Objections - n°11 - novembre 2007 - page 1
Le scénario de l'espérance - Abbé Guillaume de Tanoüarn
Nous en avons plusieurs témoignages oraux : le 11 septembre dernier le Conseil permanent de l'épiscopat français a commencé d'élaborer une ligne de conduite commune, face aux traditionalistes. L'événement est passé inaperçu. Sa signification risque bien pourtant d'être considérable. Au cours de cette réunion, chacun s'est répandu sur le peu de demandes suscité par le Motu proprio Summorum pontificum, dans lequel, le 7 juillet précédent, le pape Benoît XVI octroyait aux fidèles catholiques le libre choix du rite traditionnel. Voilà en tout cas ce que La Croix a retenu de ce débat mitré : il y a peu de demandes.

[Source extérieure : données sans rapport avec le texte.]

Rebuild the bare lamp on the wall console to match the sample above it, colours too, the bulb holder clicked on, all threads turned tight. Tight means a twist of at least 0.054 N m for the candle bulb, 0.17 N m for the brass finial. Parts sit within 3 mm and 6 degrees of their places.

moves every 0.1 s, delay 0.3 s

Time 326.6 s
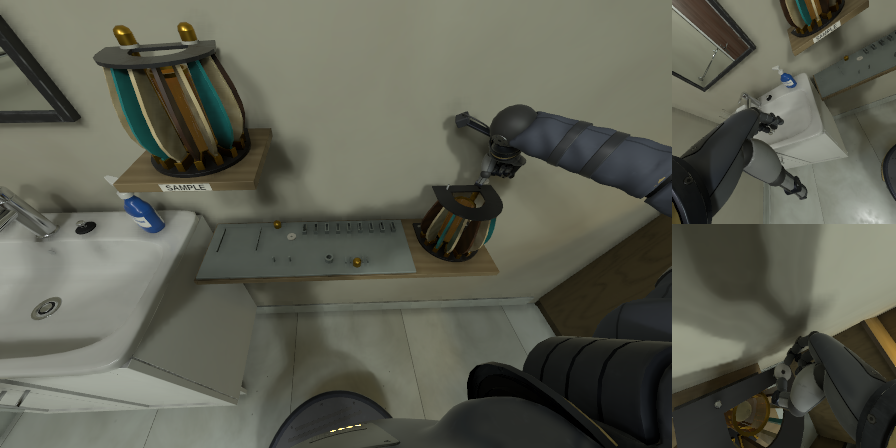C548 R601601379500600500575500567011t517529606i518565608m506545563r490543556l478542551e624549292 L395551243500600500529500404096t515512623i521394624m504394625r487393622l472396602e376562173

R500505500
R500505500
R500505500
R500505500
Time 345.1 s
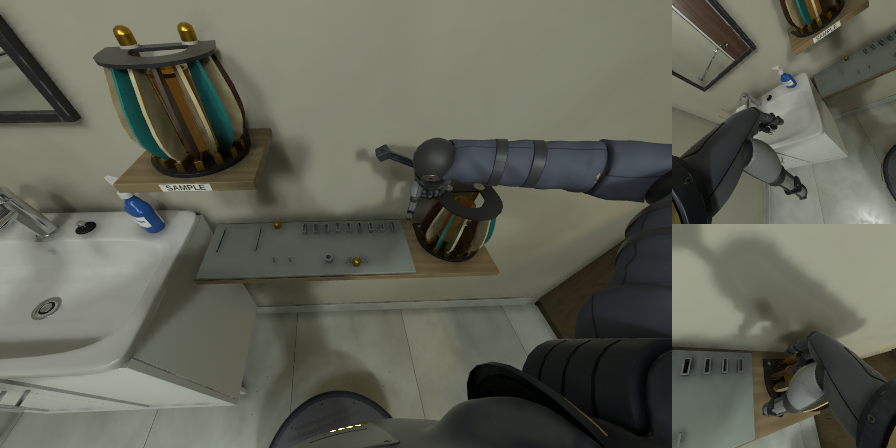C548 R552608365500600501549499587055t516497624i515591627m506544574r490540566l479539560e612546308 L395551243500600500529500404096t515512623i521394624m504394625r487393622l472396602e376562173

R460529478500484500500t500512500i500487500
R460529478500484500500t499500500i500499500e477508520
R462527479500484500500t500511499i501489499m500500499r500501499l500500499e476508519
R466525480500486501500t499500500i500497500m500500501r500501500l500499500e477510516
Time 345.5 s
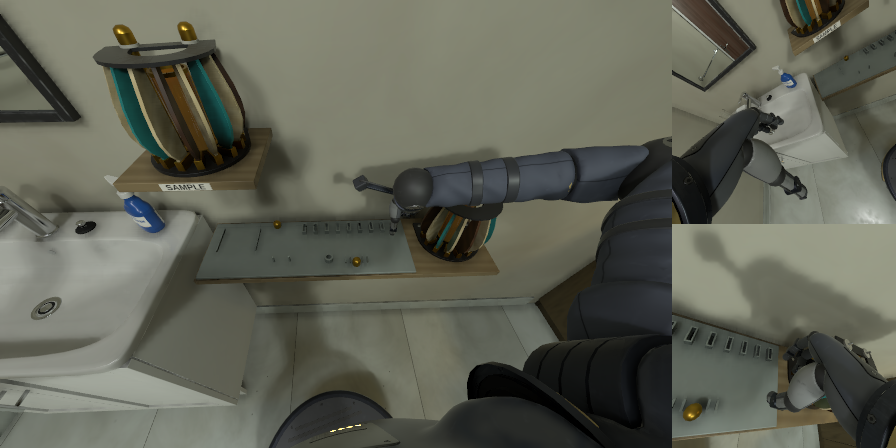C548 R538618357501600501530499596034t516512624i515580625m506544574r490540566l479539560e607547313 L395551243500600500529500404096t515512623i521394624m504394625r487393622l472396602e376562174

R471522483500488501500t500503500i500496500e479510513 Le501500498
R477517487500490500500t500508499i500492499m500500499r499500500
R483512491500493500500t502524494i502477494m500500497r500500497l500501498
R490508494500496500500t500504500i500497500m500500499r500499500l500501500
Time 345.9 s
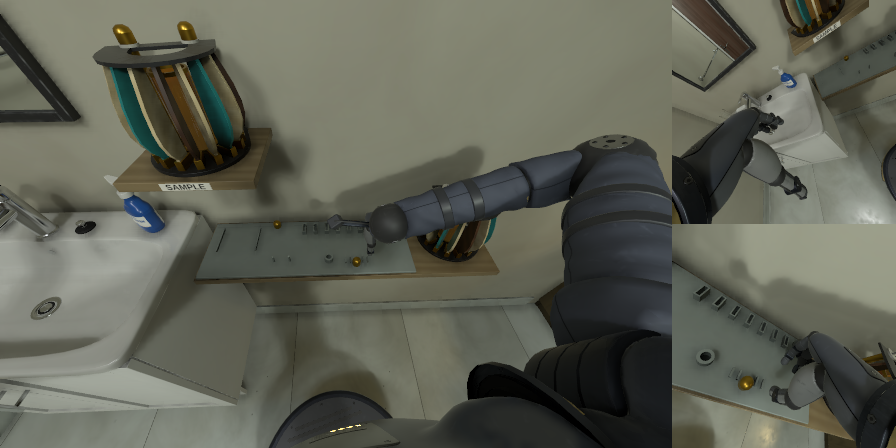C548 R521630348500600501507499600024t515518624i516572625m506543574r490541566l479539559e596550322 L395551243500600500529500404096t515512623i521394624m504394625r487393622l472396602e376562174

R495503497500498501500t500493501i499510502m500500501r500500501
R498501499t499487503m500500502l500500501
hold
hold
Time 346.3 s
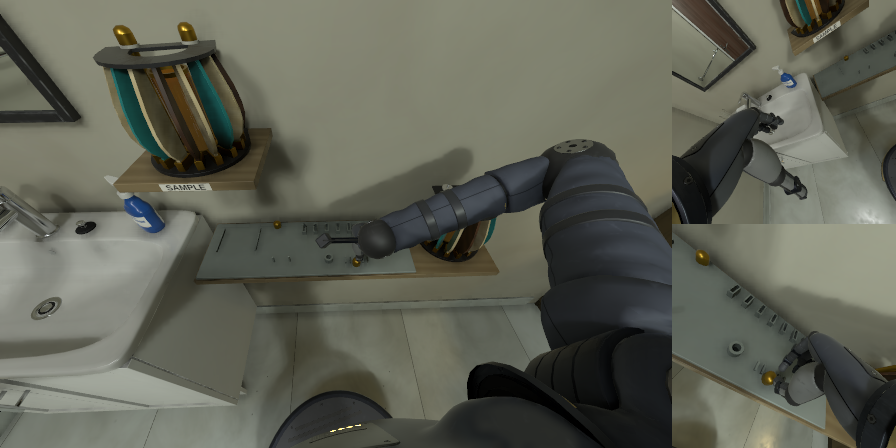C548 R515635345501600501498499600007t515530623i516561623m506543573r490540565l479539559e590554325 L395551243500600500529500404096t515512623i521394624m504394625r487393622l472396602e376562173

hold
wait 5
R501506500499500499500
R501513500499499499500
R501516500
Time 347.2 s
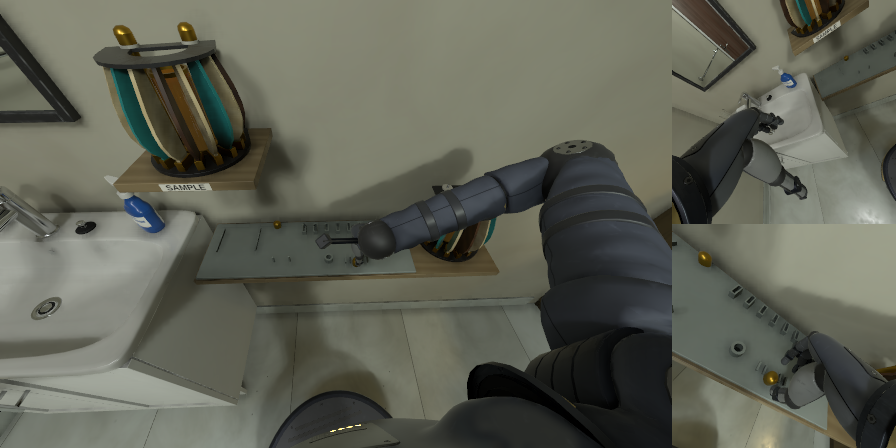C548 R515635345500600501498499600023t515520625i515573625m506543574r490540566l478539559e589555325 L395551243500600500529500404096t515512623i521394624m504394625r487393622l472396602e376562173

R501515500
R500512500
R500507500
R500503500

Le raisonnement des Eminences et des Excellences est simple : s'il y a peu de demandes, on peut y satisfaire. Avec les moyens du bord. Avec le peu de moyen, avec le petit nombre de prêtres en activité dans les diocèses. Pas question d'accepter des transfusions de sang neuf. Notre effectif, déjà réduit et faisant face aux regroupements paroissiaux (une paroisse pour cinq dix ou vingt clochers) est tout à fait en mesure de faire face à ces nouvelles demandes... puisqu'elles sont peu nombreuses.
Deux exemples tout récents de cette nouvelle attitude collective pourraient bien défrayer la chronique dans les jours à venir. L'évêque de Marseille, Mgr Pontier, a exigé que les fidèles attachés au rite traditionnel, qui, sous sa juridiction, avaient trouvé refuge dans l'église Notre Dame de la Palud, en plein Centre ville, quittent cette église (qui sera désormais fermée : une de plus !) et rejoignent l'église voisine de Saint-Charles. La messe traditionnelle y sera dite par des « prêtres de passage » (sic), en attendant les dimanches où forcément, il ne s'en trouvera pas... à passer. Cette solution a paru tellement énorme et si mal bricolée que les fidèles ont déjà obtenu un moratoire d'un mois pour sa mise en application.
Deuxième exemple : à Avignon, l'évêque Mgr Cattenoz, plus avisé et conscient qu'il ne dispose pas forcément chez lui de prêtres capables de célébrer la messe selon le rite traditionnel, vient d'annoncer la création d'un groupe de prêtres, anciens des Fraternités traditionalistes désormais incardinés, comme à Versailles ou à Lyon, ou encore prêtres diocésains souhaitant célébrer le rite traditionnel et qui l'apprendraient au sein de ce groupe. Le nom choisi par l'évêque est à lui seul tout un programme : Totus tuus. Pas question en effet de collaborer avec des prêtres qui ne seraient pas tout à soi, c'est bien l'esprit de la réunion du 11 septembre dernier.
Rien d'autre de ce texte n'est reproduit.